STONEWOOD PARTNERSHIPS (SEVERN BEACH) LIMITED - Analysis Report

Company Number: 13917232

Analysis Date: 2025-07-29 20:41 UTC

Credit Opinion:
CONDITIONAL APPROVAL. Stonewood Partnerships (Severn Beach) Limited is a recently incorporated small private company engaged in building project development. The company currently reports a small net liability position and relies significantly on related party interest-free loans repayable on demand, which poses liquidity risk. However, the directors have secured ongoing support from the parent company, Stonewood Builders Holdings Limited, and there is an unqualified audit report. Approval should be conditioned on continued parental backing and regular monitoring of liquidity and project progress.

Financial Strength:
The balance sheet shows net liabilities of £8,164 as of 30 September 2024, a slight deterioration from £4,551 net liabilities a year earlier. The company holds current assets of £262,821, predominantly stock (£260,270), offset by current liabilities of £270,985 mainly due to amounts owed to related parties (£267,384).
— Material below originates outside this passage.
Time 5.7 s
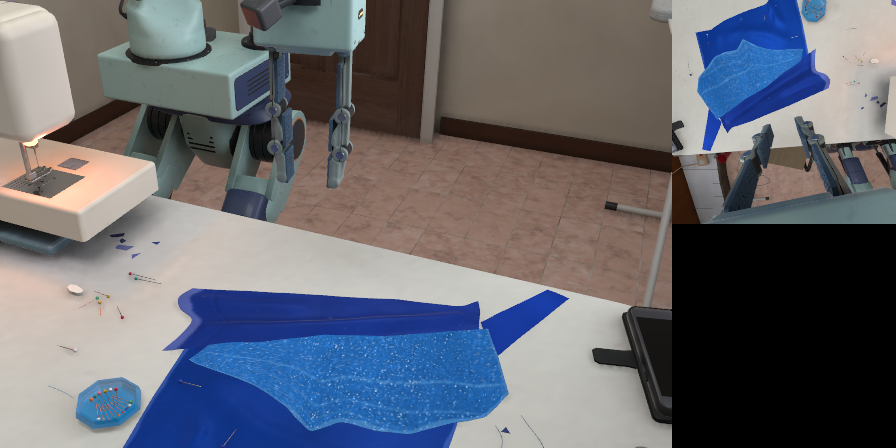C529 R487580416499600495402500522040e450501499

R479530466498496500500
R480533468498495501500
Share capital is nominal (£12). Negative net assets indicate the company is currently technically insolvent on a standalone basis, relying on related parties for funding. The company has no employees, limiting operating overheads.

Cash Flow Assessment:
Working capital is negative by £8,164, with current liabilities exceeding current assets. Related party loans are interest-free and repayable on demand, which provides flexibility but also risk if support is withdrawn. Debtors are minimal (£2,551), and there is no indication of cash reserves or external financing. The directors’ statement confirms parental support for at least 12 months, which is critical given the negative net assets and ongoing funding needs. The absence of trading profit and reliance on stock suggests cash flow will depend on successful project completions and sales in a challenging housing market.

Monitoring Points:

  • Continued parental support and any changes in related party funding terms.
  • Progress on development projects and resultant cash inflows from sales.
  • Changes in net liabilities and working capital position in subsequent accounts.
  • Any increase in external debt or equity injections to strengthen the balance sheet.
  • Market conditions affecting house sales and project viability.
  • Directors’ adherence to forecasts and going concern assumptions.